Stellen sich bei den Kindern manchmal Gefühle der Unlust ein?

Schmidt-Gaden: Ja auch dies. Denn die Knaben haben ja gewissermaßen neben der Schule einen zweiten Job zu machen. Wir versuchen immer, gute Rahmenbedingungen zu schaffen. Jedes Kind kann zum Beispiel kostenlos Nachhilfestunden erhalten, bei längeren Konzertreisen fährt auch immer ein Lehrer mit. Wir betonen immer, dass die Knaben gewissermaßen eine Nationalmannschaft im Singen bilden, was die viele Mühe wert macht. Sind die Widerstände dennoch zu groß, dann muss der Betreffende ausscheiden. Und Gottseidank haben wir eine große Reservebank.

Sie haben nun fast 50 Jahre Chorentwicklung und besonders die Entwicklung der Knabenchöre aus nächster Nähe mitverfolgt.

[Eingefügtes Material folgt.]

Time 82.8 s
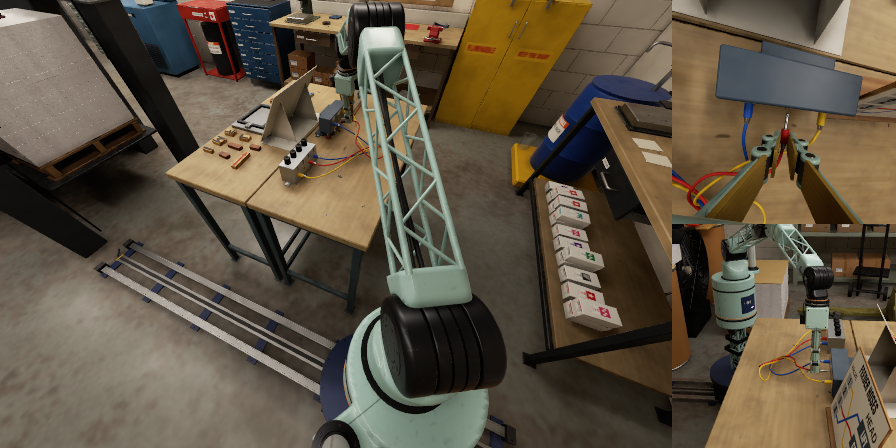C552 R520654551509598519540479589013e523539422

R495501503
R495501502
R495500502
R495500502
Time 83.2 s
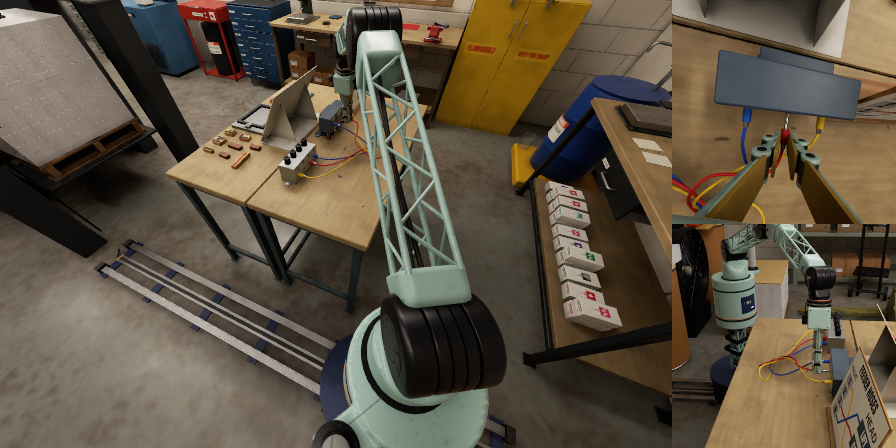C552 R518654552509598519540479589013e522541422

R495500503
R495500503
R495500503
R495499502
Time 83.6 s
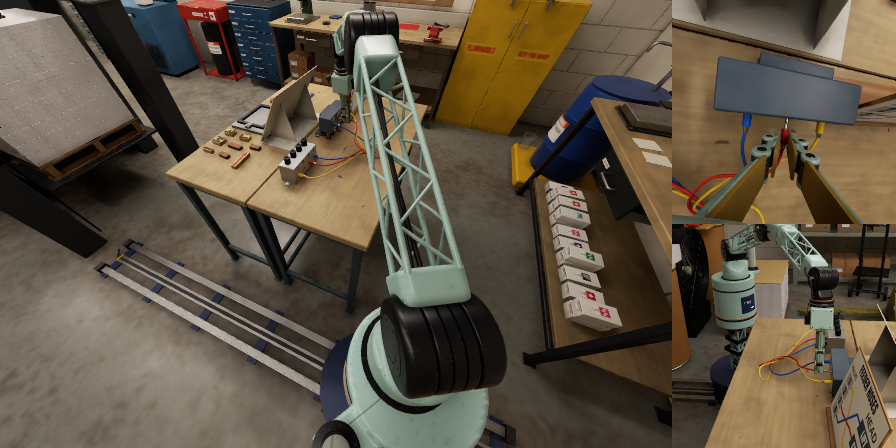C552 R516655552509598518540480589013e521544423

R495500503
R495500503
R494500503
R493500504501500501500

Was hat sich in dieser Zeit verändert?

Schmidt-Gaden: Feststellen lässt sich ganz deutlich, dass die chorische Technik viel besser geworden ist. Tempi etwa, die 1960 noch nicht denkbar waren, stellen heute aus technischer Sicht kein Problem mehr da. Dann aber kam im letzten halben Jahrhundert das Bewusstsein für den sogenannten Originalklang auf. Doch hiervon muss die Knabenchorbewegung im Wesentlichen enttäuscht sein. Da wird sehr viel Wert gelegt auf alte Instrumente, alte Stimmungen, alte Ausführungstechniken. Doch der dafür in der Alten Musik mindestens ebenso maßgebliche Klang von Knabenstimmen, die ja auf Grund der Muskelkonstitution nicht mit Frauenstimmen zu vergleichen sind, findet in der historischen Aufführungspraxis weit weniger Berücksichtigung.

Herr Schmidt-Gaden, nach fast 50 Jahren Chorarbeit müssen Sie nun auch über Ihre Nachfolge nachdenken. Wie geht es weiter mit dem Tölzer Knabenchor?

Schmidt-Gaden: Ich beginne, mehr und mehr Verantwortungen an die Stimmbildner zu übertragen. Und da habe ich ganz glückliche Erlebnisse. Gerade gelang es uns, von der Schörghuber Unternehmensgruppe eine langfristige finanzielle Unterstützung zu bekommen. Wir haben jetzt ein Polster von 500.000 Mark pro Jahr. Die restlichen 1,5 Millionen Mark müssen wir einsingen. Von den Aufträgen her können wir das ohne weiteres schaffen, doch wir dürfen natürlich den Knaben das Singen nicht zur Last machen.